Using CRaC with the Fn Project

CRaC

In November 2022 AWS launched a new service called Lambda Snapstart ( https://docs.aws.amazon.com/lambda/latest/dg/snapstart-runtime-hooks.html) that improves JVM startup time. It is a new solution to create checkpoints and restore through Firecracker microvm AWS implementation.

CRaC is a new technique to take a running JVM and save all its state to a directory. This save includes all JVM data, like compiled methods by hotspot, thread states, and all the Linux Process information.

The CRaC implementation is not available in the official JDK yet, however there are some custom JDK builds that enable this feature.

However, CRaC has some restrictions. It’s not possible to dump open files or open sockets. The restore process can happen on a different machine, and these resources maybe are not available in this new environment.

This strategy can work very well in a function environment. Every function stays in an idle method waiting for managed server communication and when a new request arrives from this server a small java framework invokes your function and sends the response using this socket:

Communication Process

FnProject

FnProject is an opensource project to implement Function as a Service (FAAS) and Oracle Cloud Functions is developed using this framework. This project will be used to the PoC of a FAAS with CRaC support.

There are several repositories in the project but the most important ones are:

• FNServer — The server component can run a docker container with the function and orchestrate the communication with the function using a socket. This repo is strange because the last commits are about 4 years ago but it is working yet! (https://github.com/fnproject/fn) (https://github.com/tanquetav/fn/tree/crac)
• FNCli - This is the CLI used for the project, to invoke, build and deploy the function. This tool must be installed to use this PoC (https://github.com/fnproject/cli)
• FDK-Java — this is the java framework to receive the socket communication and invoke the function. (https://github.com/fnproject/fdk-java) (https://github.com/tanquetav/fdk-java/tree/crac)
• Runtime environment. I cannot find where and how the oracle FN images are built.
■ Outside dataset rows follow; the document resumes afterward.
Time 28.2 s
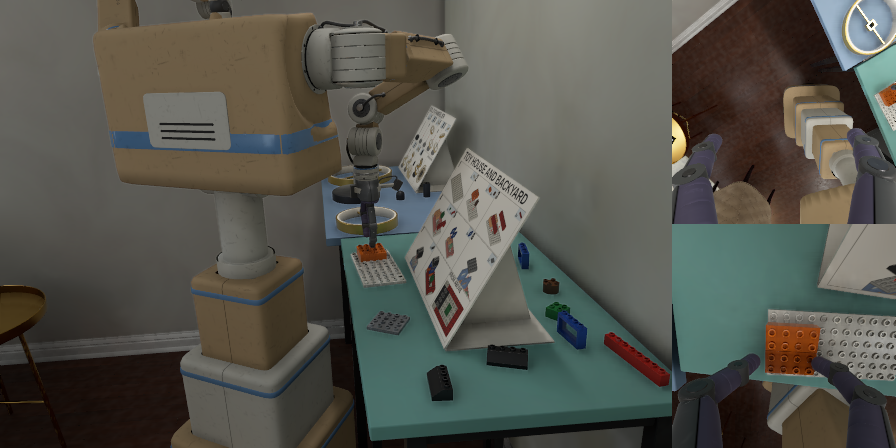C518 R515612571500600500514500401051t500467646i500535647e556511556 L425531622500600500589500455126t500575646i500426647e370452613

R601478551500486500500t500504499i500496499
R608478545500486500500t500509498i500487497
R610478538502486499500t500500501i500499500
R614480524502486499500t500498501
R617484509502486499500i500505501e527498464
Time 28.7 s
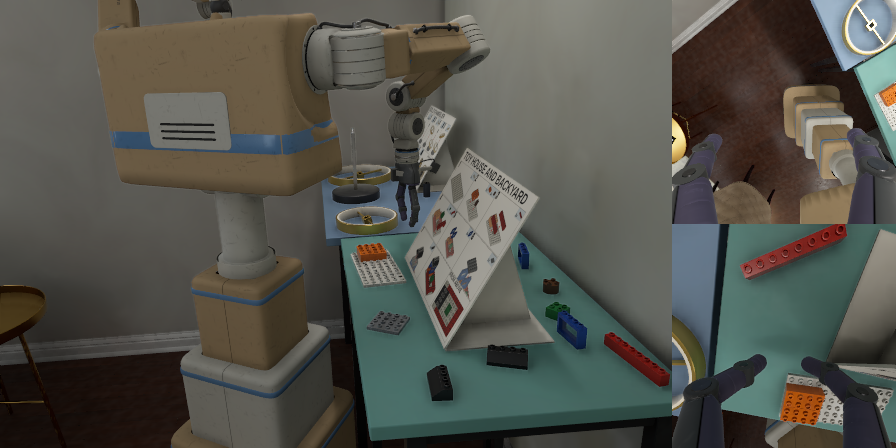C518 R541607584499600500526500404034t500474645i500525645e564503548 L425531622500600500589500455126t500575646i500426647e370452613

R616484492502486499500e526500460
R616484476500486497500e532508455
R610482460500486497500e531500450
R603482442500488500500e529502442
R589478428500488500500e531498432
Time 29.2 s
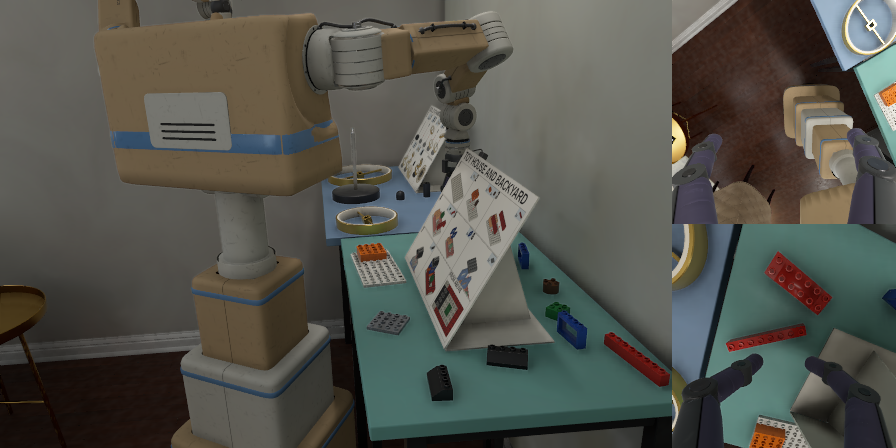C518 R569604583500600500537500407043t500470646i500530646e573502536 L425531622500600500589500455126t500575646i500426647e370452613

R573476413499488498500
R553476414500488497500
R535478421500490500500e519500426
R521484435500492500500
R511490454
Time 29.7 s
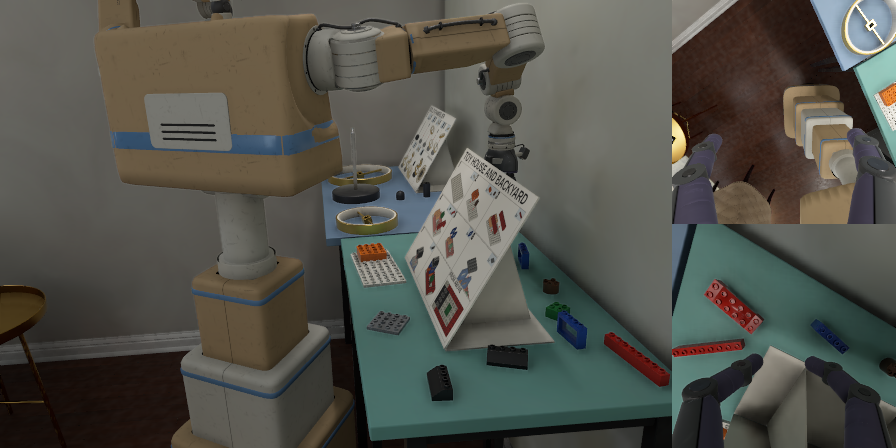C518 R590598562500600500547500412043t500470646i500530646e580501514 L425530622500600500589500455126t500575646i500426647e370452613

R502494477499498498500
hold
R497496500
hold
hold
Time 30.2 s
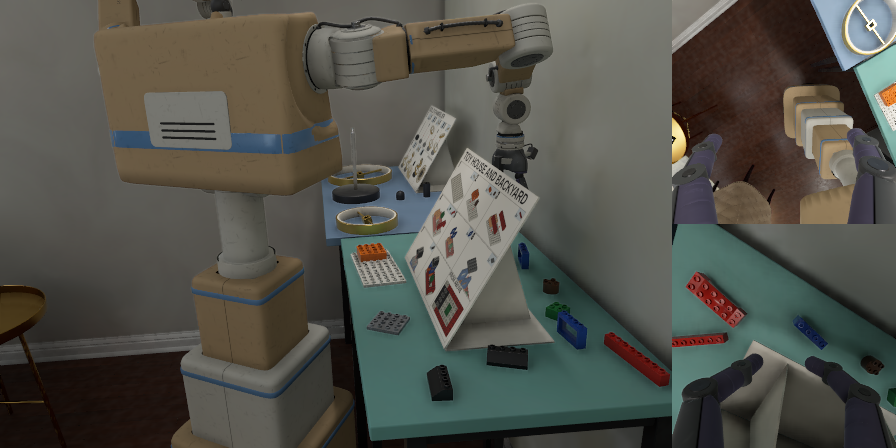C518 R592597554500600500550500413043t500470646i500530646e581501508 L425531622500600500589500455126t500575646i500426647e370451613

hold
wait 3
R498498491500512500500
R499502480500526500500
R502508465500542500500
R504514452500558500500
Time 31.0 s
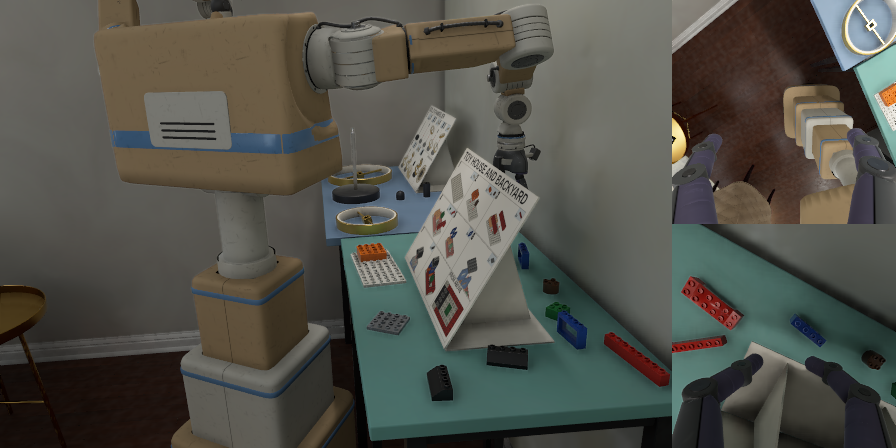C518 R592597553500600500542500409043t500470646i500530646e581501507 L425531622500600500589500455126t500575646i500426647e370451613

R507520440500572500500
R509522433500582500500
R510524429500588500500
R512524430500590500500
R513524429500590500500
It is necessary to change some of these components to implement a PoC to use CRaC with fnproject. My repos are listed above after the official repo.

FNServer

FNServer is the component that starts a docker container to run the function, maps some sockets shared between fnserver and function, and shut down the container if no request is received for a while.

To support CRaC some small changes were necessary for this component. It must start the docker container in privileged mode and a Volume must be shared with host to save CRaC data in checkpoint process if this saved state is present, restart from the savepoint. ( https://github.com/tanquetav/fn/commit/0c472432a3869e350d95774d3e391976f0bdc55e)

For this PoC a hardcoded directory is used: the host path /tmp/cracdata is mapped to /cracdata inside the container.

The new entrypoint of runtime docker image will check this path to restore or save the data.

FDK-java

This component must be changed a bit more. There is a class that handles the socket communication and I decided to delegate the socket to a new class, and implement a logic that after the fifth invocation, trigger the checkpoint, and dump VM State. Before it dumps, the socket is closed, and after the dump the socket is reopened. Any stacktrace is recorded in some files (/tmp/cracdata/aaa , /tmp/cracdata/bbb) to investigate any problem. Current CRaC implementation exits the process when the dump is finished.

The diff is bigger than the previous one ( https://github.com/tanquetav/fdk-java/commit/6edf3b07454891915556d23d44e0501b26d0c8a4) but all this logic is implemented on the new class SocketDelegate.java. The org.crac.Core.checkpointRestore() is triggered after some function invocations and the checkpoint process starts at line 98. After everything is saved, the process exits. When JVM is restarted the execution flow is restarted after line 98. The socket is reopened and the function is ready to handle new socket messages.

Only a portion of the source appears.